À Palazzo Bovara, une rébellion silencieuse contre la mise à distance numérique prend forme à travers l’espace, la matière et la perception.
Corso Venezia 51. Palazzo Bovara appartient à ces lieux que Milan préserve avec discrétion : une résidence néoclassique du XIXe siècle donnant sur les anciennes murailles de la ville, dont le piano nobile a longtemps accueilli salons, conversations et visions. Depuis dix ans, pendant la Design Week, Elle Decor Italia le transforme en laboratoire de l’habiter, un espace où le contenu éditorial devient un environnement à traverser.
Une fois le seuil franchi, la première surprise se révèle à l’extérieur. La cour accueille les visiteurs avec une succession de lounges outdoor qui introduit d’emblée une subtile dichotomie : l’on se trouve dedans, protégé par les murs historiques et leur gravité architecturale, mais aussi dehors, parmi des meubles pensés pour vivre en plein air. Le projet paysager d’Antonio Perazzi travaille cette frontière ambiguë, transformant la nature de simple décor en présence active. Une introduction silencieuse à ce qui suit.
« Le projet naît de la nécessité urgente de redonner toute leur centralité aux cinq sens, aujourd’hui souvent comprimés par une expérience numérique qui réduit le rapport au réel à une perception accélérée, passive et déconnectée. »
Conçu par Piero Lissoni, avec Mohd en tant que partenaire retail et netsuke studio pour la coordination de l’aménagement, Sensory Landscape se déploie comme un écosystème où son, image, parfum et langage se fondent pour guider le visiteur dans un parcours émotionnel et réflexif. La vision de Lissoni repose sur une soustraction consciente : non pas un manque de moyens, mais une précision d’intention. Ce qui subsiste est calibré avec une telle rigueur qu’il engendre une forme de silence visuel, une qualité rare, presque subversive aujourd’hui.

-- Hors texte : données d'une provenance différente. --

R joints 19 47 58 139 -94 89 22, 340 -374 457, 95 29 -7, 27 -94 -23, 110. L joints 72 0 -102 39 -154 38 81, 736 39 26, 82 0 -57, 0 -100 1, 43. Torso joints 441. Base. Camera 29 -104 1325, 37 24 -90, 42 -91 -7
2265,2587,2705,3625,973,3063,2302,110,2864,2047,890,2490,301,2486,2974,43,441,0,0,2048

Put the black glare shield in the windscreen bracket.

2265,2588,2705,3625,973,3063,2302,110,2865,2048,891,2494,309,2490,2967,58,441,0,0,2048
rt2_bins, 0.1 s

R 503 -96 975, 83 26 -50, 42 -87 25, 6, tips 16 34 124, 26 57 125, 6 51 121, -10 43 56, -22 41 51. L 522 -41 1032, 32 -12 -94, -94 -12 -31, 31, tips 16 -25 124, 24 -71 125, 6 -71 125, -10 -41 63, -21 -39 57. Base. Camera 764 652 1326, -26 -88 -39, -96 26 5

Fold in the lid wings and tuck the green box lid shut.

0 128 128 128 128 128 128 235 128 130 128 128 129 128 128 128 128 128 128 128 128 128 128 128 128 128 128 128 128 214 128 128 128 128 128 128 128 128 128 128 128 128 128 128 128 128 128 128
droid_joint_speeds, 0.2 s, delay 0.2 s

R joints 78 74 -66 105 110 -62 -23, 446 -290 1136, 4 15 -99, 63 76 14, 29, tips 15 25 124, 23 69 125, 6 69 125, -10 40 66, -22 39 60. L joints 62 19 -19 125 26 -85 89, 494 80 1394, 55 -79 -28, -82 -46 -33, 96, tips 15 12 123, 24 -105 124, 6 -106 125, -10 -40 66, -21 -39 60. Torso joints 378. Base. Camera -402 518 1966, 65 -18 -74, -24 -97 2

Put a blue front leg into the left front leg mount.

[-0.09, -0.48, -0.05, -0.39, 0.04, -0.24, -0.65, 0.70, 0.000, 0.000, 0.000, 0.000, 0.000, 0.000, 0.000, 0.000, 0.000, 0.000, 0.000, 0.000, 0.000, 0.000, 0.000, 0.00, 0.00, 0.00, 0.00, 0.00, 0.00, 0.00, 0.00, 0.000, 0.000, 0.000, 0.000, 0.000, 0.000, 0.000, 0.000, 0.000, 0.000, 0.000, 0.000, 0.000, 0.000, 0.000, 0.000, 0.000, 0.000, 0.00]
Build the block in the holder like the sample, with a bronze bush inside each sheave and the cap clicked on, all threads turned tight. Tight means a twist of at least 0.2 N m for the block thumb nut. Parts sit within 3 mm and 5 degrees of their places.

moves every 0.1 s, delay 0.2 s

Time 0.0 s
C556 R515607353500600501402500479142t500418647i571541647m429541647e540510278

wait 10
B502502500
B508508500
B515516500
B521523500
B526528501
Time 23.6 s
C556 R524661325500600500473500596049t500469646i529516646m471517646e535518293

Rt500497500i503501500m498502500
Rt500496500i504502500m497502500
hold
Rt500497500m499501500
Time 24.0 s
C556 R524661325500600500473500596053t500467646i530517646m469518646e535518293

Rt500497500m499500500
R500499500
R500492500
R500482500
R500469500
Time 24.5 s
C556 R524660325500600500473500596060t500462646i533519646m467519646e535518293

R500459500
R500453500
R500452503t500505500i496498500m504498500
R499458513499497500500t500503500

Les compositions originales de Thomas Umbaca habitent les espaces comme une présence invisible. Les projections de fuse* transforment les surfaces en paysages dynamiques, la matière s’anime, les murs cessent d’être des frontières. L’intervention olfactive de Giovanna Zucconi construit une narration parallèle, confiée non pas au regard mais à l’odorat : le parfum comme langage, comme mémoire involontaire. Comme l’écrit Maurice Merleau-Ponty, le corps ne se contente pas d’habiter l’espace, il le vit. Ici, cette philosophie devient architecture.
« Car la maison est notre coin du monde. Elle est — on l’a souvent dit — notre premier univers. Elle est vraiment un cosmos. Un cosmos dans toute l’acception du terme. » — Gaston Bachelard, La Poétique de l’espace, 1957
Le projet botanique de Perazzi, composé de plantes provenant de pépinières italiennes et sélectionnées pour leur intensité sensorielle, traverse l’ensemble du parcours comme un fil vert. Dans Etere, le couloir devient prairie.

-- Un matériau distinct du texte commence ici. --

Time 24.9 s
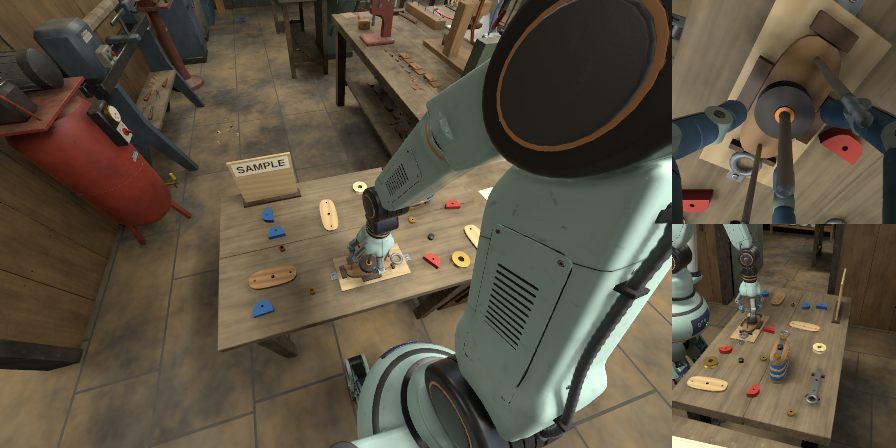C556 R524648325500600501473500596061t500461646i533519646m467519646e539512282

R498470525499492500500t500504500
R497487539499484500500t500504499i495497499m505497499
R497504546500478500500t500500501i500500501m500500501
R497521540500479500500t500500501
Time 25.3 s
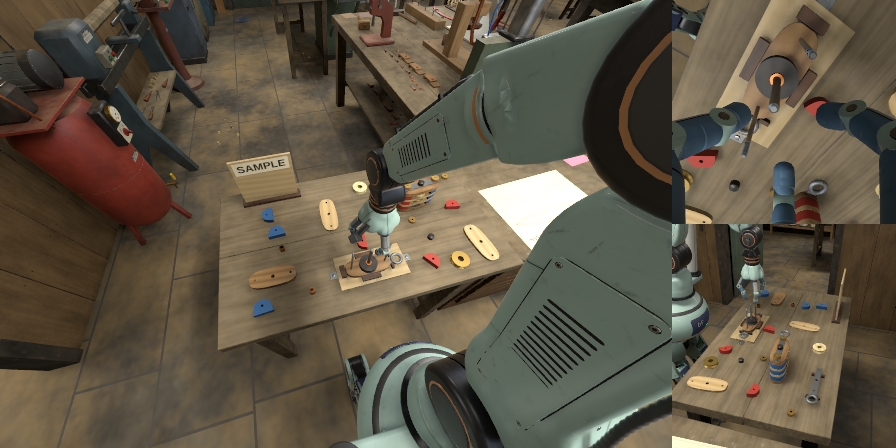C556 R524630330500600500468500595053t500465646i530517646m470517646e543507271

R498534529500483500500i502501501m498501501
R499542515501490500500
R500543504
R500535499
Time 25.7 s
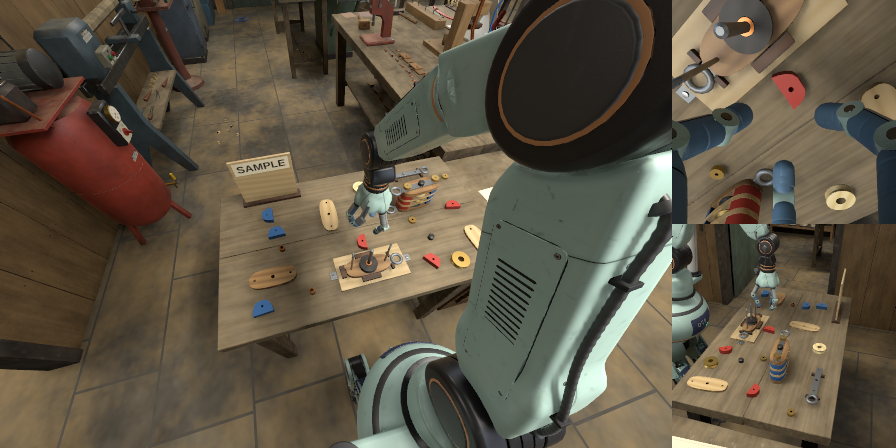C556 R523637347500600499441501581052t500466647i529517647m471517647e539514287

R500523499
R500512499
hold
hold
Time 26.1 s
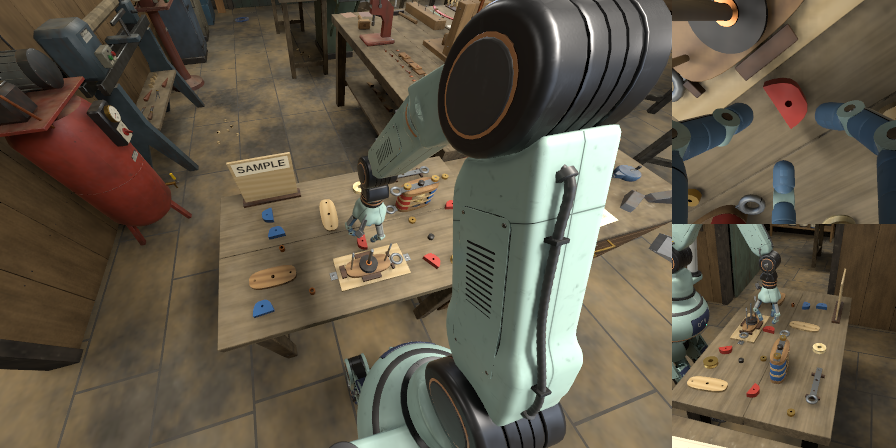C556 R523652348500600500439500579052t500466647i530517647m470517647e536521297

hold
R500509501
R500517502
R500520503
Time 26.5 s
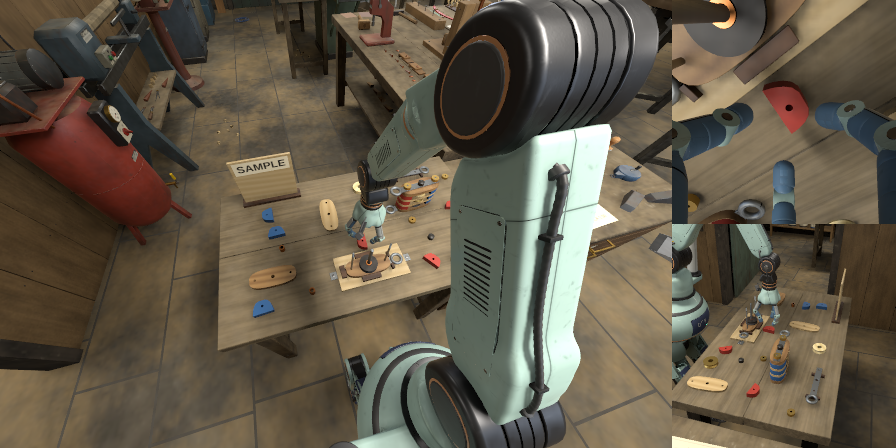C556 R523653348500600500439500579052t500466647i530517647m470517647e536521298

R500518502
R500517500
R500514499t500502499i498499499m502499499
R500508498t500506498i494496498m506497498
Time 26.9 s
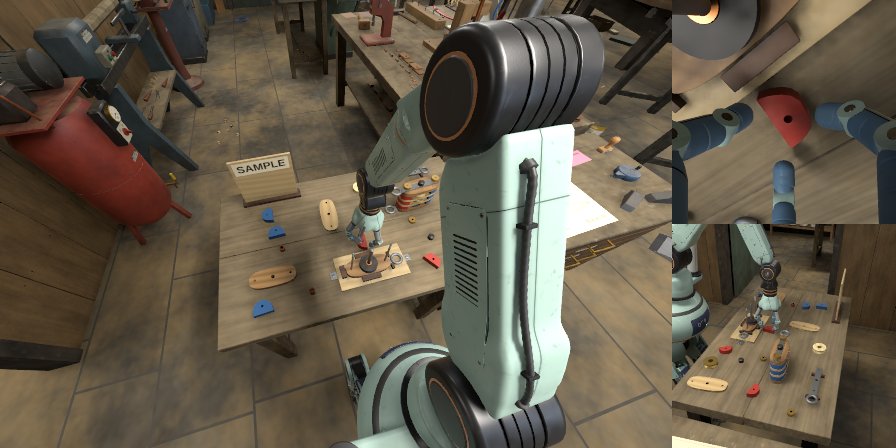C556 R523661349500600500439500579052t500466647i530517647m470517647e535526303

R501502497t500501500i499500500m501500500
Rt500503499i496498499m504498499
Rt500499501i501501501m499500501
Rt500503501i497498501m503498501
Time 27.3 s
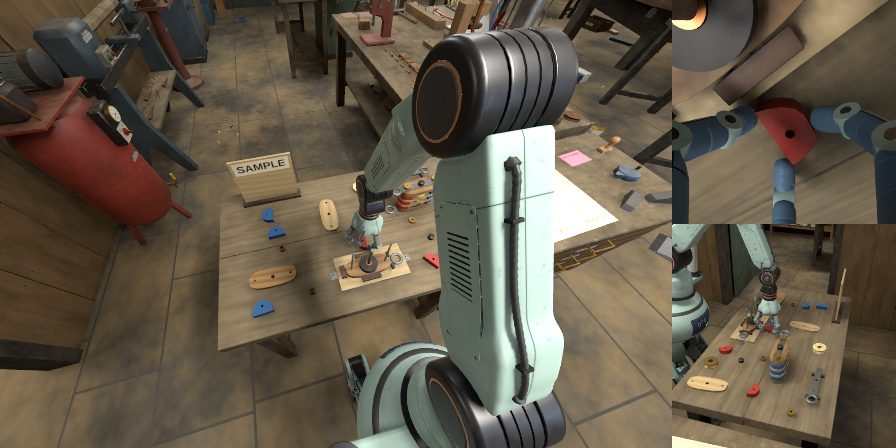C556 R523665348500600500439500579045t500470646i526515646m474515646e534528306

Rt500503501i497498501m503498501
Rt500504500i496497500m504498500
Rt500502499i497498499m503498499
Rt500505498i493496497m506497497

Dans Sorgente, la salle de bains se transforme en lieu de régénération, au sens le plus originel du terme : Bachelard aurait reconnu dans ces environnements la capacité de l’espace à nous ramener à nous-mêmes.
Dans la salle de lecture, une sélection d’ouvrages réalisée par Feltrinelli Editore accompagne la réflexion et, à la fin de l’exposition, sera donnée à une œuvre caritative, parce que toute narration significative mérite de se poursuivre ailleurs.
Sensory Landscape n’est pas une exposition à regarder. C’est un parcours à habiter lentement, comme lorsque, après longtemps, l’on recommence à écouter.